I like this newsblur so much… change from google reader to this as fist time use. and going apply premium for sure.

ALL look like perfect but i always got the issue with duplicate articles in some my favorite news feed.

Some news site they has their own content and also sync content with other site… so the content is duplicated … only the link difference and … some difference on title
for eg: both NYT and ABC has the same articles about one thing… they just have a little differ in title and description.

Other case is on the same site there are two feeds …
one is for all news update feed, other is for one topic feed only
so they both has same articles some time. when i go to all articles feed… there are many articles which i open still not marked as read ( which been open from one topic feed )…

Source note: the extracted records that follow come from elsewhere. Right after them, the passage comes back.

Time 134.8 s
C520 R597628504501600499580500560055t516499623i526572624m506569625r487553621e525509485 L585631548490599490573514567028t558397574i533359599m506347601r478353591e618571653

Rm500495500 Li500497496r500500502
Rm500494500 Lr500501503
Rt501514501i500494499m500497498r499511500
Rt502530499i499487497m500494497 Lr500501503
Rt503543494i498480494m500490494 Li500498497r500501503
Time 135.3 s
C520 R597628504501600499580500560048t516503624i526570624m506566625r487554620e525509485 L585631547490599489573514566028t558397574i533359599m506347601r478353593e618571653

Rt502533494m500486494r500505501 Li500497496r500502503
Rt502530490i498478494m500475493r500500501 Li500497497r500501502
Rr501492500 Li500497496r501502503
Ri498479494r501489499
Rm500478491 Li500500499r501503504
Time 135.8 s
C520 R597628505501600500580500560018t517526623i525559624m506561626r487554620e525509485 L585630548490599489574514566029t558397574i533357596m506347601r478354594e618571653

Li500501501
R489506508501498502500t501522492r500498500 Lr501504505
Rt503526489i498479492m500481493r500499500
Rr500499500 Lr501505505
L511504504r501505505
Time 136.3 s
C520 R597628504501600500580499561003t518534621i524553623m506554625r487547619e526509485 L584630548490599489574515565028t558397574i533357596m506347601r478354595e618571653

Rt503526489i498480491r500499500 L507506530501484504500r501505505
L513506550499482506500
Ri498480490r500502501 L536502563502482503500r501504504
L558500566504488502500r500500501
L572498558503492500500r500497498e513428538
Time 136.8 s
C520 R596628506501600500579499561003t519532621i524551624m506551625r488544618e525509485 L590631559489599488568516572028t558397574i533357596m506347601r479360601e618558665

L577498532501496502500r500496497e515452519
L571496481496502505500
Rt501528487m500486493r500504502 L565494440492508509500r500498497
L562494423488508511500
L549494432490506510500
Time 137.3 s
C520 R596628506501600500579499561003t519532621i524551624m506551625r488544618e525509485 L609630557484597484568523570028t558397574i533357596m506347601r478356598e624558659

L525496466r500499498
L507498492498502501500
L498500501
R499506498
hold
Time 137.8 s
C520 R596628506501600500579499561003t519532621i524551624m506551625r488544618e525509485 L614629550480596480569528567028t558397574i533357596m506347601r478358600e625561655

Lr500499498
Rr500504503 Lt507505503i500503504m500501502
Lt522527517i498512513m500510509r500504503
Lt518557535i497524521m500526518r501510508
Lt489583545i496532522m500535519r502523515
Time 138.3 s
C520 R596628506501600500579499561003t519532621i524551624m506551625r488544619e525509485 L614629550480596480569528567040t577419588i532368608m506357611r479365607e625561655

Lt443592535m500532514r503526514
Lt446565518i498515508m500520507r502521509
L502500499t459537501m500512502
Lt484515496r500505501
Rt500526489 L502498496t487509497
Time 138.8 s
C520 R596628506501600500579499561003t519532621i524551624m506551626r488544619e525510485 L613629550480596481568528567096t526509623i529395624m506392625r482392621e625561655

the urls and title of those articles from both feed is slightly difference ( they put tracking number on end, and add some word on title ) , about 20% differ

Conclusion

could the news blur filted out the articles which have similar title and description base on keywords

so when looking at the news list… i can see the article with color maybe blue … which have similar content, title with other one, the newest one have normal color

or beside three option of intelligent trainer ( red, green, yellow), we have other option switch … that help not show similar articles ( only show fist one ).

or may be just group them in to one … if click in the link will open the fist one, if click on the button next to link … can drop down all similar article …

thanks

5 Likes

Ars Technica has lots of duplicates today too.

Yeah, this is an ideal goal, but it’s quite hard. If I ever ramp up NewsBlur to a full-time development shop with multiple engineers, this problem will get attacked.

Uhm as i thinking… just look at it as current “intelligent trainer” feature extension . but develop it for client side java script base only , cause this is not need to effect database , java script base power enough to fileted out/ group the similar articles at GUI

I been using premium acc for a year now and
still looking for this feature … to remove similar and duplicated articles

if you doing php or mysql it very easy… just loop over last 200 artices then use similar_text funtion to have % of similar title … then group them or just mark them as gray may be or delete them ( put some setting for user ) …

Just image that I have 10 rss all about technical news … every day i see around 60% talking same topic, browse all of them or mark one by one is very hard job and wasted time…